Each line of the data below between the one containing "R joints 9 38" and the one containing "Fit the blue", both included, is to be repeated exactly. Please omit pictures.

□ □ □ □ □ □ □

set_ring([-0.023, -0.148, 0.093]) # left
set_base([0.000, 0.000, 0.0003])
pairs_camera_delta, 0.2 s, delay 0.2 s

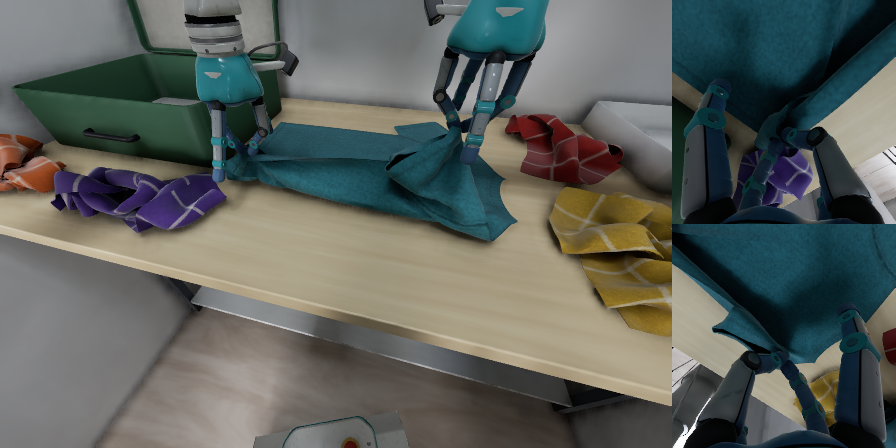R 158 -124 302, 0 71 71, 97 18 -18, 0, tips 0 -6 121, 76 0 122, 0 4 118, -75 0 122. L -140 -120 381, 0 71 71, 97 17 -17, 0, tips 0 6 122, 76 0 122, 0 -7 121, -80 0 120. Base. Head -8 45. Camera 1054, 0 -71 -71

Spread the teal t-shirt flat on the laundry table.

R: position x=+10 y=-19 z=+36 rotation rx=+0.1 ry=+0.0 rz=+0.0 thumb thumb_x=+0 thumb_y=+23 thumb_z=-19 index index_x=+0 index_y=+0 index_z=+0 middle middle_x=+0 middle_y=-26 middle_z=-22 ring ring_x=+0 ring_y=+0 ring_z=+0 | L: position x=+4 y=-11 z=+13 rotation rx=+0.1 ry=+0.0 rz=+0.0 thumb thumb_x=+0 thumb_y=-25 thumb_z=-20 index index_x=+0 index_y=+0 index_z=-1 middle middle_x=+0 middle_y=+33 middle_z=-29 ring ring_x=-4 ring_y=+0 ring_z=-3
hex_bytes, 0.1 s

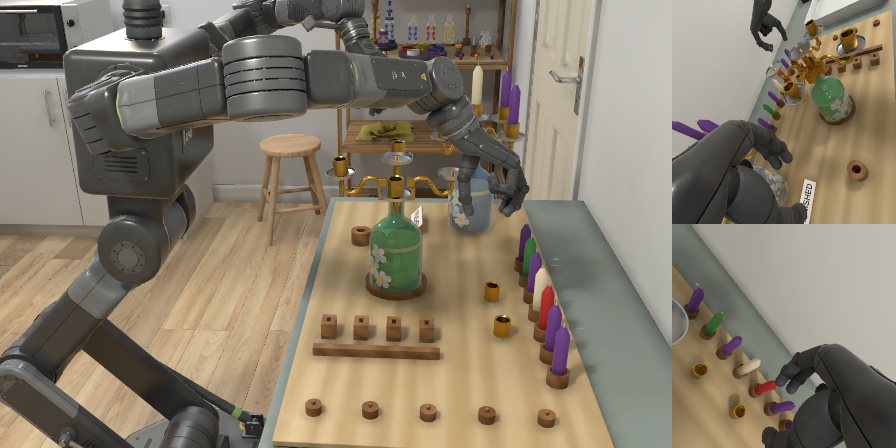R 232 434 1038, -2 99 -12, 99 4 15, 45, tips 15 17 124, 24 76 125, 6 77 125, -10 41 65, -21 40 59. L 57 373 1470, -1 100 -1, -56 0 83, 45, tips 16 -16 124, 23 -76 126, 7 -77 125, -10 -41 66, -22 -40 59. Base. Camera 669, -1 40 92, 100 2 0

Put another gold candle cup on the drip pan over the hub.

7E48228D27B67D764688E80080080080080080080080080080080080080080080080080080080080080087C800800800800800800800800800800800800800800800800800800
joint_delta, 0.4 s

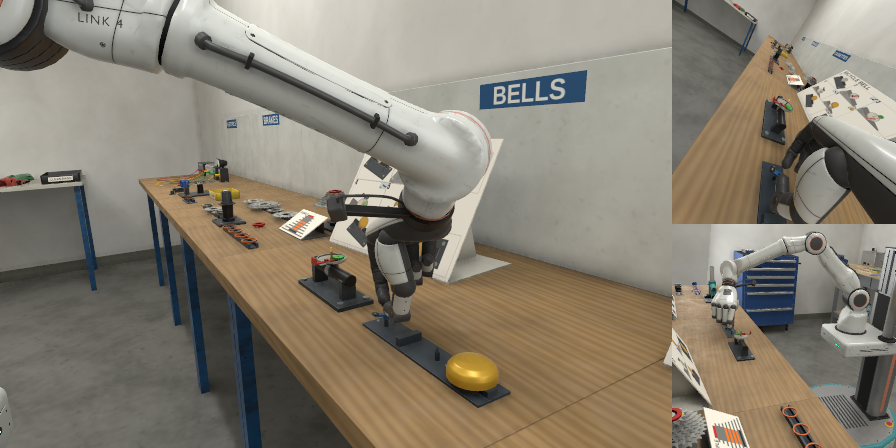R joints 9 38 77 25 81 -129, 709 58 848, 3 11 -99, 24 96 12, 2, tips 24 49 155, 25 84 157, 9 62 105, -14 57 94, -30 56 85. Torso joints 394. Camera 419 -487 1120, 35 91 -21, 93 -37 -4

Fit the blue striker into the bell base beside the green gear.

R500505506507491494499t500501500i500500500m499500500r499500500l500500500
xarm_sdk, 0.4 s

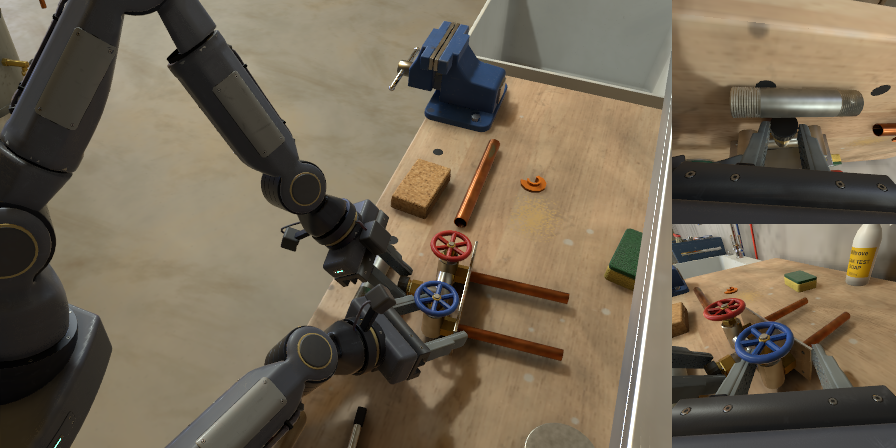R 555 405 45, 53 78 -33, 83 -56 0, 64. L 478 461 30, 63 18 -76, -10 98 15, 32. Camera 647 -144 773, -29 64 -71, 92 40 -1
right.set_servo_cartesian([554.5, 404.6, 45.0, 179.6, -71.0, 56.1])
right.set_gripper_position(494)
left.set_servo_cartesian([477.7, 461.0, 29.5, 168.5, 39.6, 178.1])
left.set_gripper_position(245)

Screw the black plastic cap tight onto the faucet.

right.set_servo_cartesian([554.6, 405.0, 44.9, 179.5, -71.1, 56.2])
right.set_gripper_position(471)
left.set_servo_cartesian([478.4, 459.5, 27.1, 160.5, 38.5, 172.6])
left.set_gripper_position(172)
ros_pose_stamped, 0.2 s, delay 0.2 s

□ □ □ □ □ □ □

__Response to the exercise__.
R joints 9 38 77 25 81 -129, 709 58 848, 3 11 -99, 24 96 12, 2, tips 24 49 155, 25 84 157, 9 62 105, -14 57 94, -30 56 85. Torso joints 394. Camera 419 -487 1120, 35 91 -21, 93 -37 -4

Fit the blue striker into the bell base beside the green gear.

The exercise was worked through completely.